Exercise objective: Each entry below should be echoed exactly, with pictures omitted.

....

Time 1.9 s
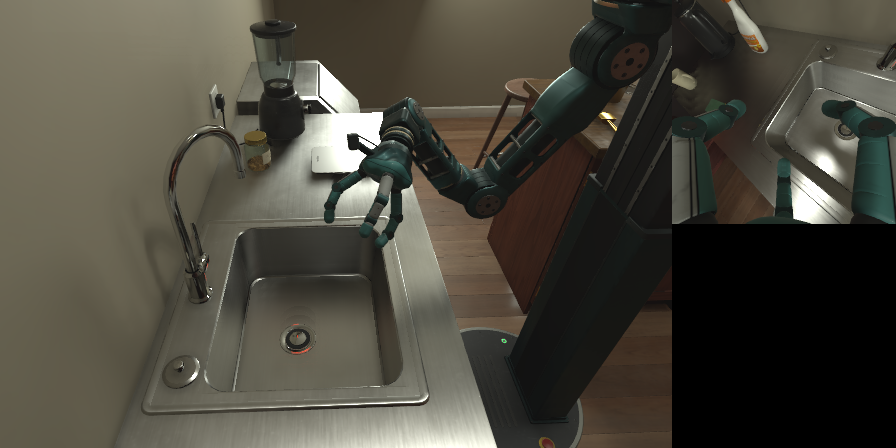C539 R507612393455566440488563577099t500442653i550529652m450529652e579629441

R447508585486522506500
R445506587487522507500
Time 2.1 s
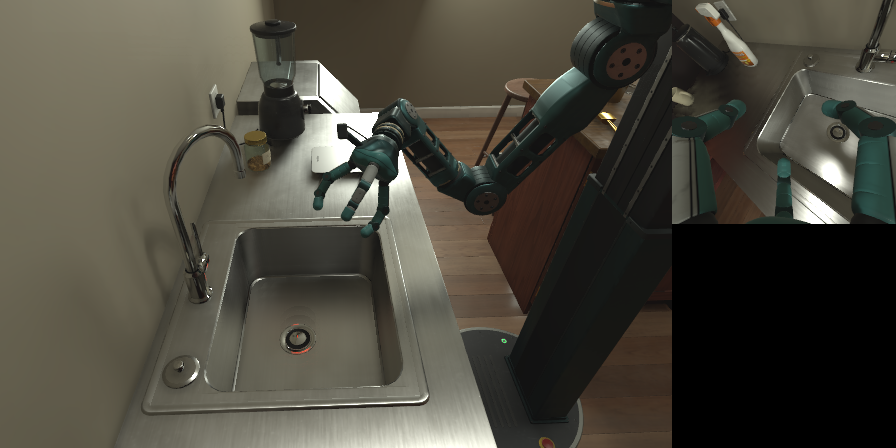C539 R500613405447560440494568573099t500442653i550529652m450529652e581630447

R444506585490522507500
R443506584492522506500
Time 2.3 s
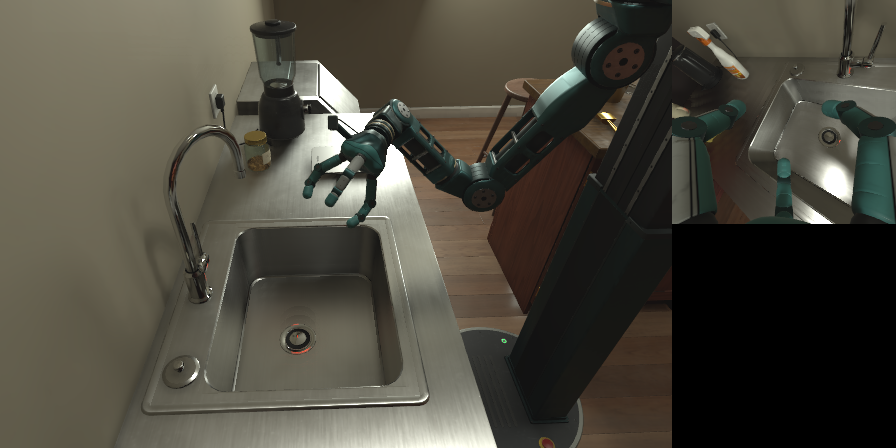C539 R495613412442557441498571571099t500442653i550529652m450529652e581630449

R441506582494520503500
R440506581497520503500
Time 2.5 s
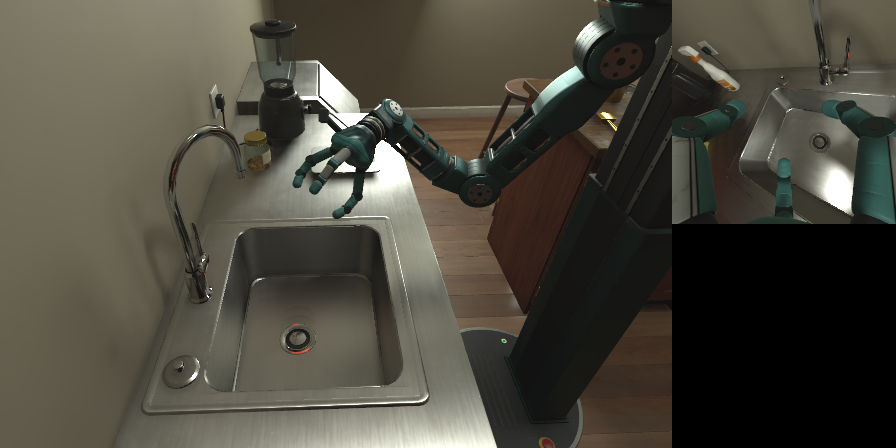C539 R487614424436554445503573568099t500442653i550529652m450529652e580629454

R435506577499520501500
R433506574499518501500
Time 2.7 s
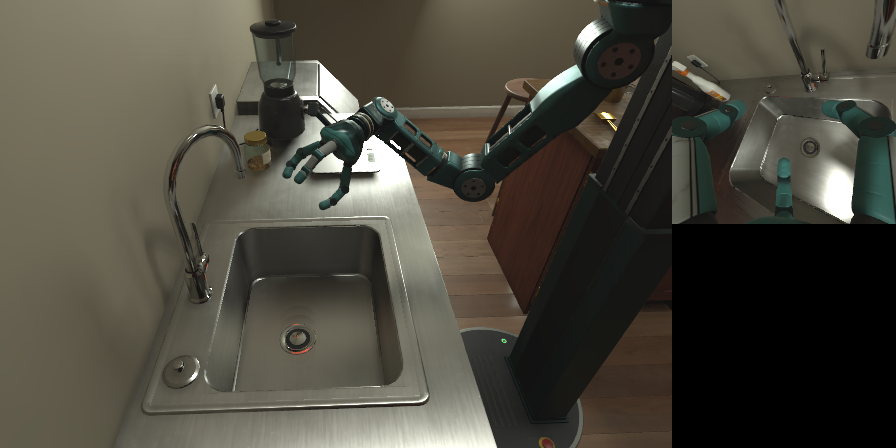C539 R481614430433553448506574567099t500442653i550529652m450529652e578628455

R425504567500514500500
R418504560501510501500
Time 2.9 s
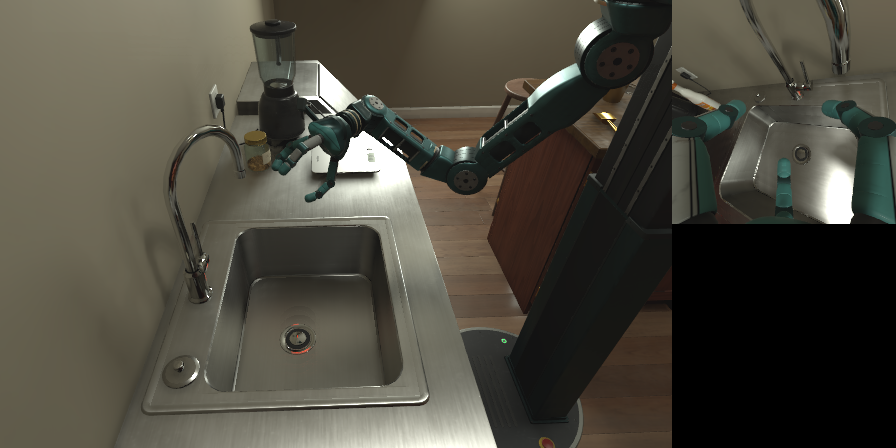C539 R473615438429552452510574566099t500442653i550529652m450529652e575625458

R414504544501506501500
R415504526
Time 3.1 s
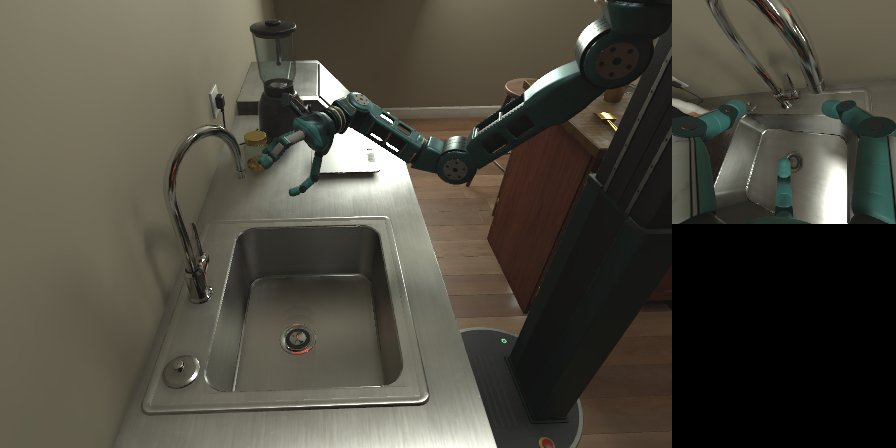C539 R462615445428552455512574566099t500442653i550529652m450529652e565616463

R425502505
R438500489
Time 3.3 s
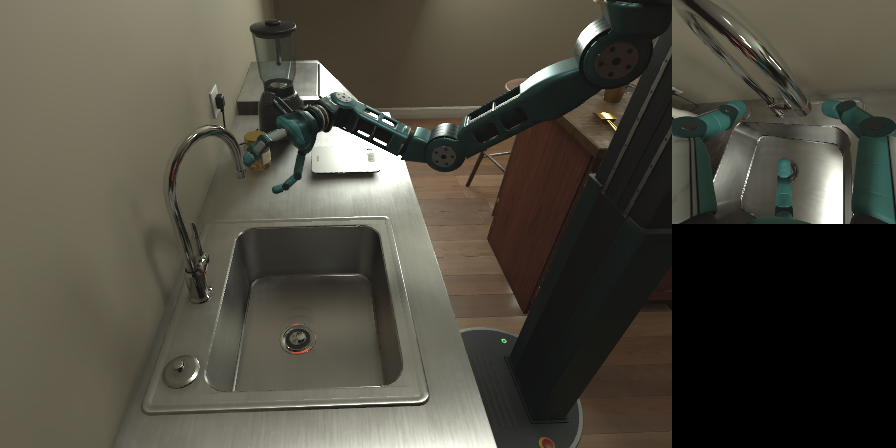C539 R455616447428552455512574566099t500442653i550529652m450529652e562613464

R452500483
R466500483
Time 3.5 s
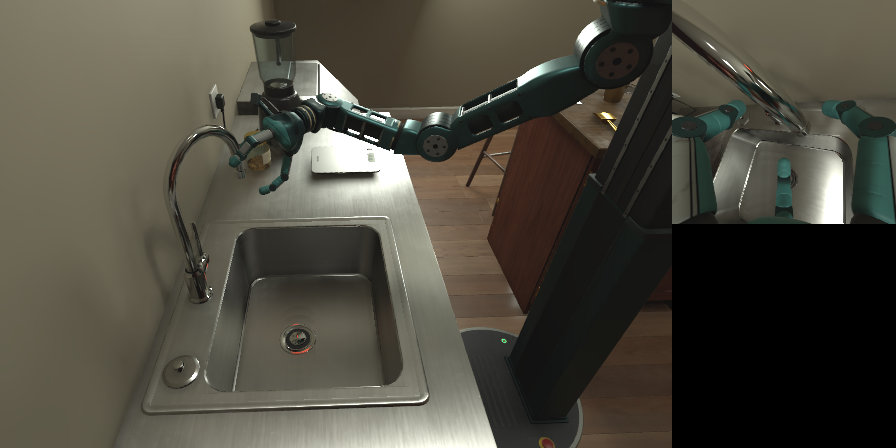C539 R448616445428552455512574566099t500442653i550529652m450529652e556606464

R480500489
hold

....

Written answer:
Time 1.9 s
C539 R507612393455566440488563577099t500442653i550529652m450529652e579629441

R447508585486522506500
R445506587487522507500
Time 2.1 s
C539 R500613405447560440494568573099t500442653i550529652m450529652e581630447

R444506585490522507500
R443506584492522506500
Time 2.3 s
C539 R495613412442557441498571571099t500442653i550529652m450529652e581630449

R441506582494520503500
R440506581497520503500
Time 2.5 s
C539 R487614424436554445503573568099t500442653i550529652m450529652e580629454

R435506577499520501500
R433506574499518501500
Time 2.7 s
C539 R481614430433553448506574567099t500442653i550529652m450529652e578628455

R425504567500514500500
R418504560501510501500
Time 2.9 s
C539 R473615438429552452510574566099t500442653i550529652m450529652e575625458

R414504544501506501500
R415504526
Time 3.1 s
C539 R462615445428552455512574566099t500442653i550529652m450529652e565616463

R425502505
R438500489
Time 3.3 s
C539 R455616447428552455512574566099t500442653i550529652m450529652e562613464

R452500483
R466500483
Time 3.5 s
C539 R448616445428552455512574566099t500442653i550529652m450529652e556606464

R480500489
hold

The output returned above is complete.